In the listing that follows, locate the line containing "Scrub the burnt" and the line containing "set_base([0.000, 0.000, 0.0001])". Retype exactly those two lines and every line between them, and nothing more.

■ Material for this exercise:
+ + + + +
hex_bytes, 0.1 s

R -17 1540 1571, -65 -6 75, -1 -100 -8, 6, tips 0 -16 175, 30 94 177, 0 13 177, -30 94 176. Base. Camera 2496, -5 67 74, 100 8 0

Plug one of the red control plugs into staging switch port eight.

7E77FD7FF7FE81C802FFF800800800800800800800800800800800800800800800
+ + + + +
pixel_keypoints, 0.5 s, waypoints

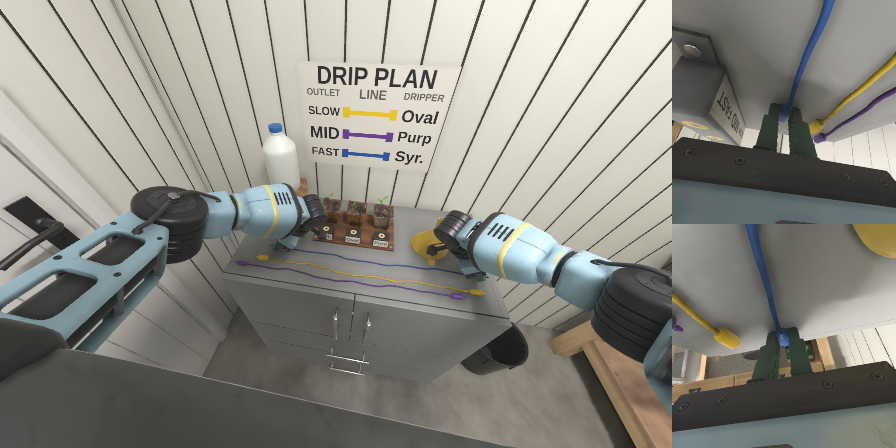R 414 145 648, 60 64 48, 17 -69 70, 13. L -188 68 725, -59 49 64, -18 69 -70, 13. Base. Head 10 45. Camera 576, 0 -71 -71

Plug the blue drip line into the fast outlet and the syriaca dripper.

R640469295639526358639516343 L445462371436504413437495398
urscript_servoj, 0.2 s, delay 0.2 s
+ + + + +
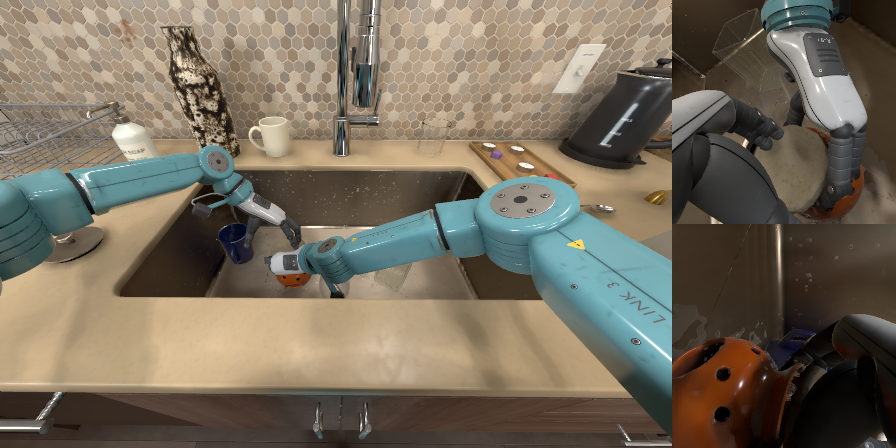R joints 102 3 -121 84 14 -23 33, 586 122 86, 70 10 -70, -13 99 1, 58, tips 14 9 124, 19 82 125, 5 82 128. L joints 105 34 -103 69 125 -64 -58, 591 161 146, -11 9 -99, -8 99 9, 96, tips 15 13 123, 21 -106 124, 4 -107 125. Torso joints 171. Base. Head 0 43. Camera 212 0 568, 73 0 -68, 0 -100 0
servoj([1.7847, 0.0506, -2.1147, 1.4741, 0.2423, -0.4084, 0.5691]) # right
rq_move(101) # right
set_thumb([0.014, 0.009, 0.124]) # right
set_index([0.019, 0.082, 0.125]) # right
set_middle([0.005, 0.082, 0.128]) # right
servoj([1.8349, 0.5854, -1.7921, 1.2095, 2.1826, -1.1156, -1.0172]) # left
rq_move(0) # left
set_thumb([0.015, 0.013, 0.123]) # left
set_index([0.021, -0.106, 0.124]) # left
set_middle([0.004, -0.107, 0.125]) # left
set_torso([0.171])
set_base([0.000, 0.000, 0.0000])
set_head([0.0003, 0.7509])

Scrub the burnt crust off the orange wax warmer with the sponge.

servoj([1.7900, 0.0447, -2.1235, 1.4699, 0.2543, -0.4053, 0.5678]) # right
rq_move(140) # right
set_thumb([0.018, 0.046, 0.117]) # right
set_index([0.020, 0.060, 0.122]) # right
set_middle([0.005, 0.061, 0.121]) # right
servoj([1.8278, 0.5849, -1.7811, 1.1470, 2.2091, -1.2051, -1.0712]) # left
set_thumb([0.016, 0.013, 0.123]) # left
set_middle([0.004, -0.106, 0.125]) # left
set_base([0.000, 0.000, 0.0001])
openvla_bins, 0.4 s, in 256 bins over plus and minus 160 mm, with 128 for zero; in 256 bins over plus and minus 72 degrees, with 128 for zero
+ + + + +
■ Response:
Scrub the burnt crust off the orange wax warmer with the sponge.

servoj([1.7900, 0.0447, -2.1235, 1.4699, 0.2543, -0.4053, 0.5678]) # right
rq_move(140) # right
set_thumb([0.018, 0.046, 0.117]) # right
set_index([0.020, 0.060, 0.122]) # right
set_middle([0.005, 0.061, 0.121]) # right
servoj([1.8278, 0.5849, -1.7811, 1.1470, 2.2091, -1.2051, -1.0712]) # left
set_thumb([0.016, 0.013, 0.123]) # left
set_middle([0.004, -0.106, 0.125]) # left
set_base([0.000, 0.000, 0.0001])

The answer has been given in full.